John 14 gives us normative Christianity in a nutshell, including Trinity and Incarnation, and provides partial answers to the questions, What is salvation? and How do we attain it?  

I expect to be asked:  "Assuming that this is what salvation is, do you hold that there is only one way to it, the way of accepting Jesus as God and by keeping his commandments? Or are there other ways?"

My tentative answer is that, yes, there is only one way, but this is so only on the normative Christian conception of salvation. For on this conception, to be saved is to participate in the life of the triune God, the Second Person of which lived on Earth as a particular man, in a particular place, and shared fully in the miseries of our earthly sojourn. So if you accept normative Christianity, there is only one way to salvation.
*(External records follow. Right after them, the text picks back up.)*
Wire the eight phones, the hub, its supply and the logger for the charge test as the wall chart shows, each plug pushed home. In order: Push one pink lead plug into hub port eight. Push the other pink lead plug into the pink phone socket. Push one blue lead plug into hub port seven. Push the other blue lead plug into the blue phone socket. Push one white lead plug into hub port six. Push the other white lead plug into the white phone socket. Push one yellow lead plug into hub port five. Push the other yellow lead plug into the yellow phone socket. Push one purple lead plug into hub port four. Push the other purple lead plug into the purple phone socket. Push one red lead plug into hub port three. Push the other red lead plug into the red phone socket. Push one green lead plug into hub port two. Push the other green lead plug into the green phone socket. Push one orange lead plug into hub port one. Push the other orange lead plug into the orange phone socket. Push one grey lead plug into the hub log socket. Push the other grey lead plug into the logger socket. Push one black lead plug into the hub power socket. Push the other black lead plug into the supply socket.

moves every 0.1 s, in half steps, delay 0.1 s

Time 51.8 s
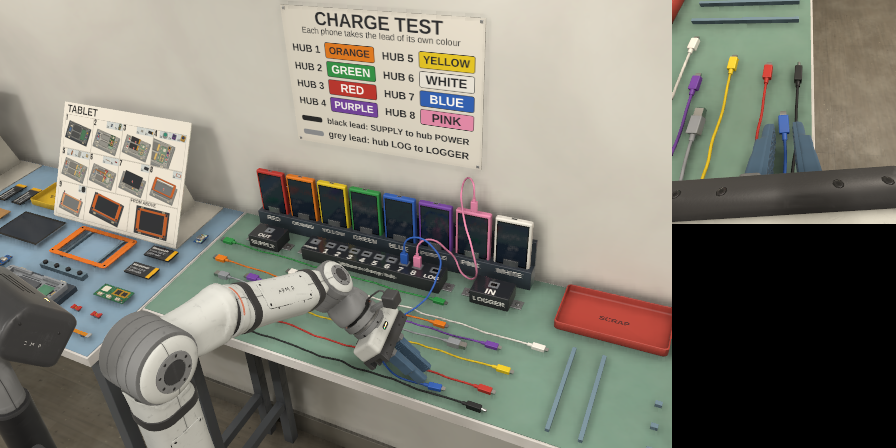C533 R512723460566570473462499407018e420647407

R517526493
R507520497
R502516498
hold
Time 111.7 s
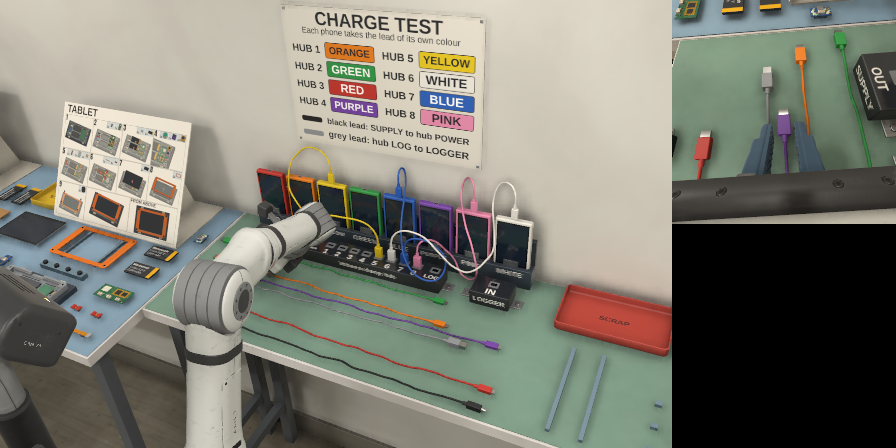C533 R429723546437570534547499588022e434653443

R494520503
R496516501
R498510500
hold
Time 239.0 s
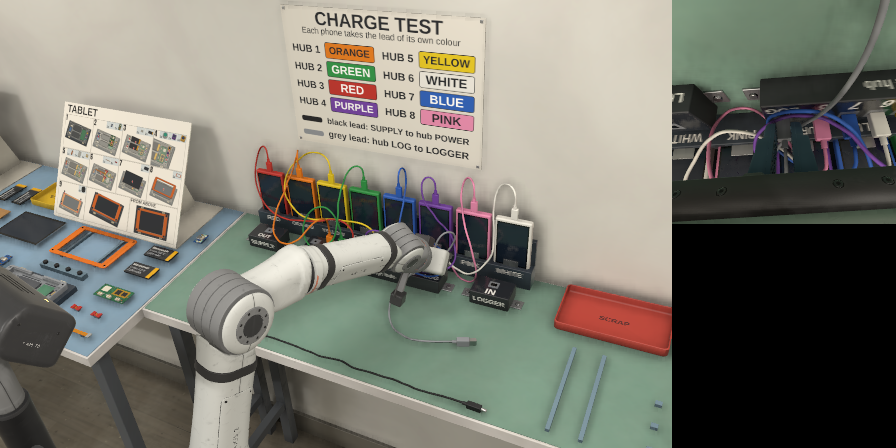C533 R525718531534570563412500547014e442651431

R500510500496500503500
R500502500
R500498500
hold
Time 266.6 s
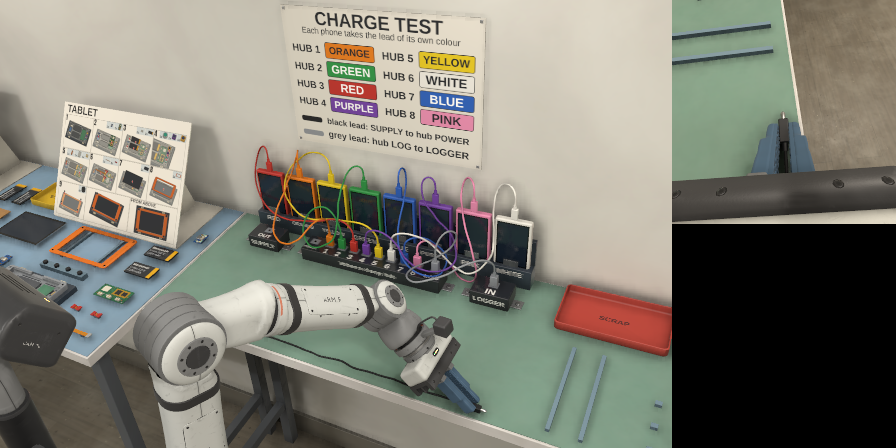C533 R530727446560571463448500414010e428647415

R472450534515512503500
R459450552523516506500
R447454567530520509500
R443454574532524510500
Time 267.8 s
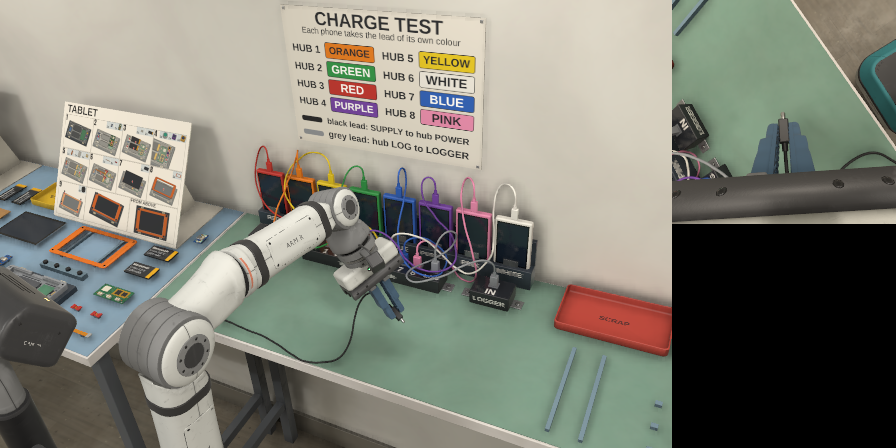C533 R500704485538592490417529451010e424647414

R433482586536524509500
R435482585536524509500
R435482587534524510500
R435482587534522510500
My point is that whether there is only one way to the ultimate religious goal, salvation, depends on what salvation is, and there are different conceptions thereof.  These will have to be examined.

I'll leave it here for now, and if Tom or anyone wants to pursue this topic and its many ramifications, I'm game.

_____________________________________

*Two questions that naturally arise, and that cannot be engaged in any detail at the moment are: What is religion? and What is salvation?  For present purposes we may assume that Christianity is a clear example of a religion, and that, within Christianity, salvation is participation in the divine life.